Sotto il tacco degli stivali del Tatmadaw molto è cambiato nel Myanmar dalla sollevazione democratica del 1988 alla resistenza del 2021.
I giornalisti che seguirono gli eventi della sollevazione democratica del 1988 in Myanmar hanno quella sensazione di deja vu nel vedere ancora una volta il ritorno dei carriarmati del Tatmadaw nelle strade delle grandi città per reprimere brutalmente i manifestanti, molti dei quali sono scappati sulla frontiera per combattere e per formare un governo che lavora per lo più in esilio.
Accadrà di nuovo? Ci saranno altri decenni di duro governo militare, di resistenza e di sofferenze?
Riusciranno gli uomini in verde a riprendersi e capire che più che ‘salvare’ lo distruggono il paese?
Con una analisi più approfondita si vedono alcune differenze fondamentali tra la situazione di oggi e quella di 33 anni fa.
Prima di tutto, i media digitali hanno cambiato il mondo e il Myanmar non fa eccezione. Nel 1988 non esistevano internet e gli smartphone ed i giornalisti che seguivano gli eventi da Bangkok si affidavano a linee telefoniche incerte e spesso guaste.
Cominciò l’otto di agosto del 1988, da cui 8888, con massicce manifestazioni in tutto il paese.
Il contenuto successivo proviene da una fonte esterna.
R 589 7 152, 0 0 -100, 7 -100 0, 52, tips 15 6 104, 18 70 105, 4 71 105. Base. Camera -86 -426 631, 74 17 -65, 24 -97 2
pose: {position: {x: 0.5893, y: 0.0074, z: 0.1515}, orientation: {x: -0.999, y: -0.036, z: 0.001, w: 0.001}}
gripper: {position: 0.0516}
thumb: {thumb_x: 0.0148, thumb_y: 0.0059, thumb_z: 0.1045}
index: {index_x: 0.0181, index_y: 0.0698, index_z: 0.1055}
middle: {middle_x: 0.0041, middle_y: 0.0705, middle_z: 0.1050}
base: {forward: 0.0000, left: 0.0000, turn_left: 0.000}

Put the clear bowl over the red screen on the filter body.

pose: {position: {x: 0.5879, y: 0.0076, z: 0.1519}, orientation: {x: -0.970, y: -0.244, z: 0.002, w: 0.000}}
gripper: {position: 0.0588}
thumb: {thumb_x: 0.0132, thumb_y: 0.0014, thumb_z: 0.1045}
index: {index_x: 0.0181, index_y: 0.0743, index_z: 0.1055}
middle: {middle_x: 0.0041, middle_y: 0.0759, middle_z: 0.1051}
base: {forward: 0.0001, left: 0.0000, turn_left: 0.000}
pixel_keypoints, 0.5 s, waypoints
Furono chiamati i militari a sopprimere le rivolta e lo fecero con brutalità.
Ad essere uccise furono migliaia di persone, sì migliaia e non centinaia come alcuni sostengono, nella capitale di allora Yangoon e nel paese. Quando questo non riuscì a sottomettere la gente, il Tatmadaw si ritirò dalle strade e dalla vista sperando che si creasse quel caos che serviva loro ad entrare in campo e “restaurare l’ordine”. Fu quello che successe esattamente il 18 settembre quando una giunta autodefinitasi Consiglio della legge dello stato e del restauro dell’ordine, SLORC, prese il potere creando un altro massacro.
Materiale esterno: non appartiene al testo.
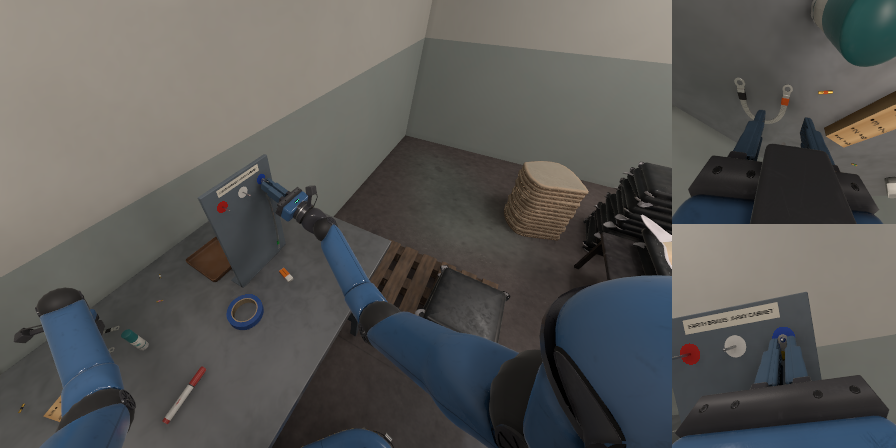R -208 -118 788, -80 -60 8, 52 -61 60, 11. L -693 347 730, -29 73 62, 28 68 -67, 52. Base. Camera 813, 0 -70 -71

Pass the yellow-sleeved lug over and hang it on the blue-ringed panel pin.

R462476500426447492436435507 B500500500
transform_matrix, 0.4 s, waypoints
Nel mese da metà agosto al 18 settembre, il Myanmar godette del primo mese di libertà intellettuale dal golpe del 1962. Dopo oltre 2 mesi di controllo governativo ferreo sui media, emersero nuovi giornali indipendenti.
Alla fine di agosto Yangon sola aveva 40 giornali indipendenti, riviste e giornali pieni di commenti politici, satire politiche e vignette che mettevano alla berlina l’elite al potere. Alcuni erano scritti a mano e poi fotocopiati oppure ciclostilati, mentre altri erano stampati anche senza soldi perché i proprietari volevano mostrare il loro sostegno al movimento democratico.
Erano essenzialmente in birmano nonostante il nome in inglese e pubblicati localmente a Yangon, Mandalay, Mawlamyine o Pathein ed il loro contenuto non riusciva quasi mai a raggiungere il mondo esterno. E ciò era vero anche per le foto che fotografi locali scattavano e pubblicavano localmente.
Uno di loro è Htein Win a cui dobbiamo l’esistenza delle prove di ciò che accadde nel 1988. Nel 1974 Htein Win, fotografo esperto, fotografò anche le dimostrazioni studentesche in occasione dei funerali di U Thant, ex segretario generale ONU.
Tra i pochi fotografi stranieri presenti nel paese c’erano il belga Alain Evrand e il giapponese Ryo Takeda. Una delle foto di Takeda riprese i manifestanti inginocchiati davanti ai soldati supplicandoli di non sparare, mentre Evrand riprese la maggioranza delle foto iconiche della repressione della rivolta del 1988: l’ufficiale del Tatmadaw che conduceva l’attacco contro un gruppo di manifestanti oppure i soldati che caricavano la folla con le baionette innestate.
Evrard dovette nascondere i rullini nelle mutande per farli uscire dal Myanmar. Solo dopo qualche giorno riuscì a farseli sviluppare e stampare a Bangkok dove arrivarono alcuni filmati in VHS di brutta qualità.
Dopo la formazione dello SLORC e le misure draconiane della legge marziale continuarono sporadiche manifestazioni ma presto il Tatmadaw fu in pieno controllo delle città e dei grandi villaggi. Ma decine di migliaia di giovani militanti fuggirono nelle aree di frontiera che erano controllate dalle armate etniche.
Il 1 novembre formarono All Burma Students Democratic Front organizzandosi secondo linee militari con le uniformi e le insigne. Avevano la speranza di sconfiggere militarmente insieme alle milizie etniche il Tatmadaw.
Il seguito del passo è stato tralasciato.